A experiência é fundamental para se perceber bem de que forma são as coisas da vida. E isto sem ser necessário experienciar tudo. O que também não seria possível. As coisas são por grupos. Por temas, melhor dizendo. A amizade, por exemplo, é reconhecidamente um tema.
Quando era pequena, e até ao fim da adolescência, pensava que todos os meus amigos eram meus amigos. Depois percebi que só alguns amigos é que eram meus amigos. Até que finalmente conclui que há amigos verdadeiros que deixam de o ser porque acaba o querer baseado na visão a dois, que cedeu. E, a final, ficam os verdadeiros amigos. Acredito que cada pessoa tem para si um destes. De outro modo, lamento muito.
Imagino que tenho um ar sensível e compreensivo. Digo isto porque as pessoas em geral me procuram para ajudar. Vejamos: querem sobretudo contar episódios da sua vida privada, tendo obviamente em vista “despejar o saco”. Com mais ou menos vergonha. E eu não me lembro de nenhum caso em que, tendo produzido uma opinião, a mesma fosse ouvida. Quem diz uma opinião refere-se a um conselho. As pessoas não vêm desabafar para ouvir conselhos. As pessoas não vêm desabafar para ouvir, ponto.
No outro dia ofereci o meu café ainda intocado a uma senhora que, infelizmente, não era boa da cabeça. É que ela foi explicando que todos os dias ia à ginástica ali mesmo ao lado, mas nunca bebia café. Achei, então, que era uma boa razão para beber o meu. Depois pensei em arranjar um outro para mim. E depois, por fim, esqueci-me.

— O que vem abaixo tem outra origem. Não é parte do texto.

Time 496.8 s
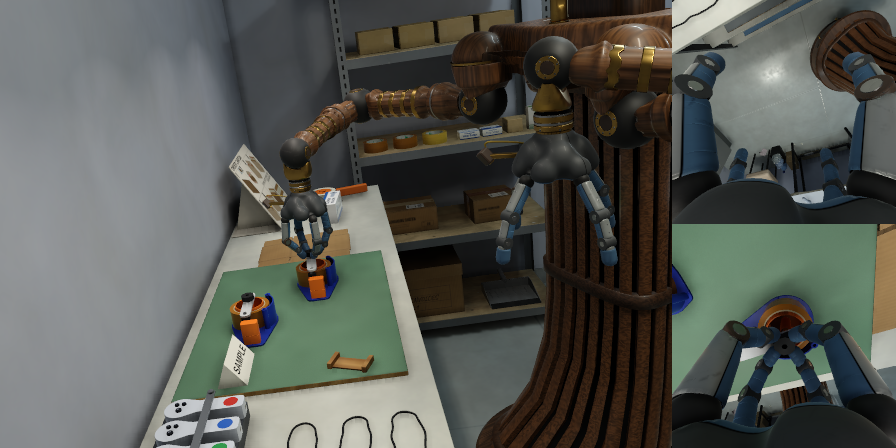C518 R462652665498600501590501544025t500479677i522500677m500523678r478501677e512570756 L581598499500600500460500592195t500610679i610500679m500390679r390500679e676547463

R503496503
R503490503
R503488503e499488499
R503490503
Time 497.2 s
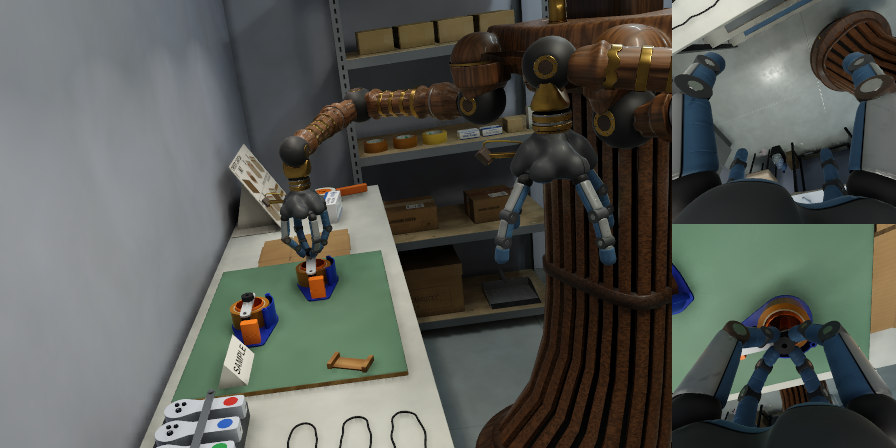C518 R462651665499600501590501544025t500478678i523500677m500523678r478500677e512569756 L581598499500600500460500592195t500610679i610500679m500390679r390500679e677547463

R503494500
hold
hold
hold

O tempo está instável como eu já fui. Muitas vezes, a minha mãe dizia que se ia embora de casa. Hoje percebo que era coisa que lhe saia pela boca quando estava enervada com o meu pai. O que igualmente sucedia muitas vezes. Chegava mesmo ao ponto de se ausentar, de vez em quando, para casa da irmã mais velha. Depois voltava, como sempre.

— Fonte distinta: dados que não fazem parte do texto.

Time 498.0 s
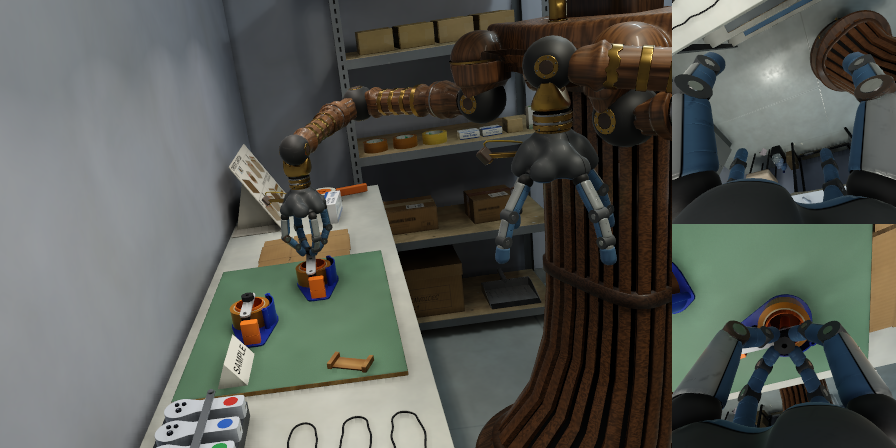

A questão é que eu era um bocado pequena demais para não encarar com a máxima seriedade aquelas declarações e atos. Para mim, a minha mãe fazia essas coisas quando estava, por alguma razão, farta. Porque, veja-se, as discussões nem sempre começavam por causa dele.
Bem, e, assim, logo que comecei a namorar mais a sério, passei a vivenciar coisas parecidas. Não iguais. Parecidas. Sem desconfiar que estava a mimetizar, começou a estabelecer-se em mim um padrão de comportamento específico: o meu saco começava a encher lentamente quando as vivências, ainda que prazerosas, eram demasiado intensas. Depois, quando o meu saco já estava a meio, eu, por causa disso, por estar a meio, principiava a sentir uma espécie de impaciência. Por fim, tinha que me afastar. Durante um dia ou dois. Mas tinha que me afastar. Quando já não sentia o ar a entrar, a fluir e a sair dos pulmões com a mesma fluidez e leveza. O corte poderia surgir de uma discussão. Normalmente, era assim. Mas se a discussão não surgia, eu pirava-me da mesma maneira. Para voltar. Claro que me lixei seriamente com isto. Uma vez ou outra. Sofri.
Hoje sou estável como o tempo quando está desse modo.